その判断を聞いたヤマトは実力を示せば柔軟に対応を変えるギルドマスターのことを好意的に思い始めた。ランク分けされている以上、実力主義であるギルドの運営方法としては当然だと思ったのだ。
「それでは?」
「あぁ、まずはランクの高い冒険者に調査をさせよう。そしてしばらくの間はあの岩場へのクエストは停止させることとする」
迅速な対応にヤマトは笑顔で頷いていた。
「……処理完了しました。ヤマトさん、カードを返却します。報酬もこちらでお支払いしますね」
報酬に関しても一定額は払えるようにギルドマスタールームにたくわえが用意されていた。金庫のような物から報酬分を取り出してカードと一緒にレスカは渡してくれた。
「ありがとうございます。それじゃあ、報告も終えたので俺は行きますね」
笑顔でそう言ってヤマトが腰をあげるが、今度は止めるものはおらず三人に見送られることとなった。
部屋を出て、ヤマトが遠ざかっていき、部屋の前から気配がなくなったのを確認すると顔を見合わせた三人はヤマトを話題にする。
「――兄さん、ヤマトさんはどうでしたか?」
まずはレスカがレスタへと質問をする。一緒にいたのだから何かしら感じたものはないのかと少し食い気味で兄に迫っている。
妹が迫るように質問してきたことにレスタは少し引き気味だった。これまでこんな反応を見たことのない彼はなぜここまで妹があの冒険者を気にかけているのか理解できていなかった。
「お、おい、近いぞ。……まあ俺が到着した時には、フレイムデビルウルフと睨み合っている状態だったから実際に戦っているところは見ていないんだよ」
「なあんだ」
レスタの言葉を聞いて、残念そうな声を出すレスカだったが、まだレスタの言葉には続きがあった。

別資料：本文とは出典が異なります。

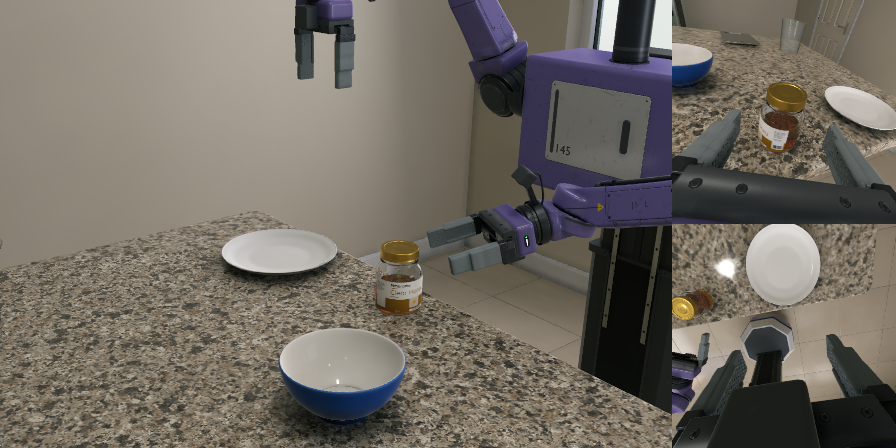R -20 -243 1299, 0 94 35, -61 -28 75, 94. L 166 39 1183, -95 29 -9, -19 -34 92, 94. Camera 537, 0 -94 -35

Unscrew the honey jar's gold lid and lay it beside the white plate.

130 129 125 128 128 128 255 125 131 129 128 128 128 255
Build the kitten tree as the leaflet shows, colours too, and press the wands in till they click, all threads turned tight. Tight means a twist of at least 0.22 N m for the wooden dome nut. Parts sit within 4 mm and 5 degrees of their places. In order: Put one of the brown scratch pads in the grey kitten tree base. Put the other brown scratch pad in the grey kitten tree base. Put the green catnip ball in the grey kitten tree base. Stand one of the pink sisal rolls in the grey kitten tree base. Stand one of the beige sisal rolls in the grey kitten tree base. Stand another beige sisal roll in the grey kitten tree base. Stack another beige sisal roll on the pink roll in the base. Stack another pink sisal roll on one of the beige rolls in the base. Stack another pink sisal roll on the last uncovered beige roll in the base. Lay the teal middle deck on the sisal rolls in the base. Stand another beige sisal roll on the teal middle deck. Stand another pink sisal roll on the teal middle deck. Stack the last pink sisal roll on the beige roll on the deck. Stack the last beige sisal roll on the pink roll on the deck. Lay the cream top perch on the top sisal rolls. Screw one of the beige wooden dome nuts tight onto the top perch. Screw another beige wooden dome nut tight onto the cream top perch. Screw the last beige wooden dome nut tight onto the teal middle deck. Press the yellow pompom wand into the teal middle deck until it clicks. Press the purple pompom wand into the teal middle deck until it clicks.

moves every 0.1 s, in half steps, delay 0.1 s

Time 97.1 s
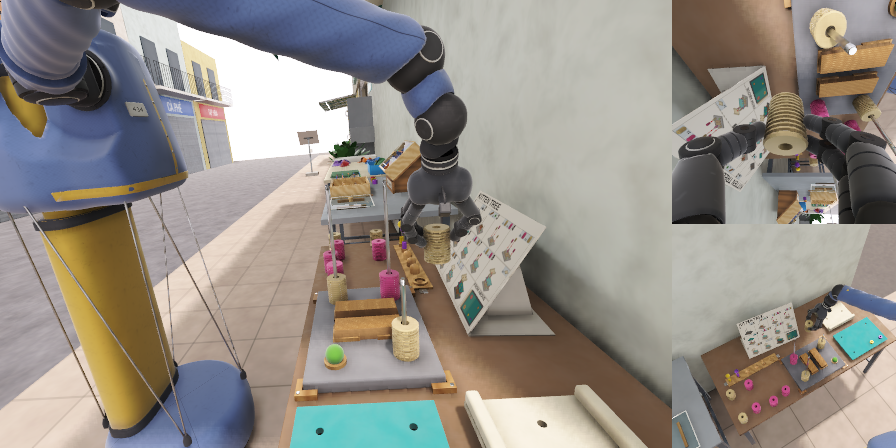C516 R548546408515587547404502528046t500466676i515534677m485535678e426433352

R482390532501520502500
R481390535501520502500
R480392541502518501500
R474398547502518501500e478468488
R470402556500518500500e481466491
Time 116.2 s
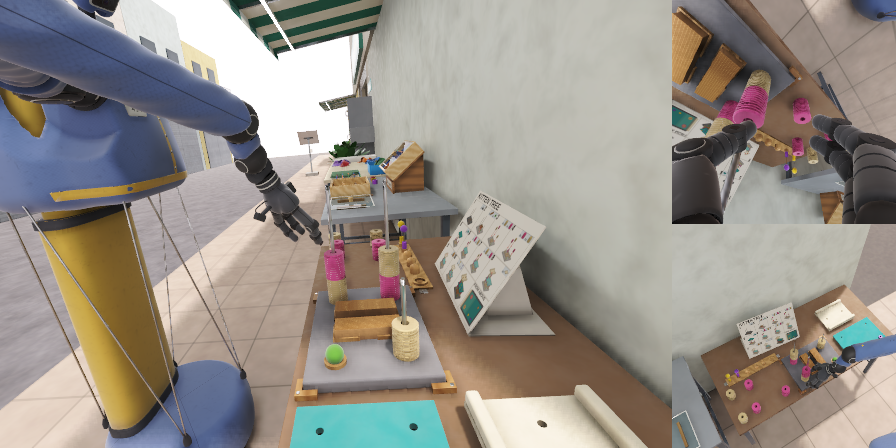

「――だが……俺が行かなかったとしてもあいつは死ななかったと思う」
やけに意味ありげな言葉にレスカだけでなく、ギルドマスターも目を細めて身を乗り出す。
「どういうことだ?」
レスタは自分があの時に感じたことを思い出し、言葉に変えていく。
「俺がたどり着いたのは正確にいうと、ヤマトからフレイムデビルウルフが距離をとった瞬間なんだ。何をしたのかはわからないが、フレイムデビルウルフは明らかにヤマトを警戒していた」
今回グレイロックを倒してクエストを達成したことは確かに評価に値したが、それでもフレイムデビルウルフと戦えるほどの評価ではなかった。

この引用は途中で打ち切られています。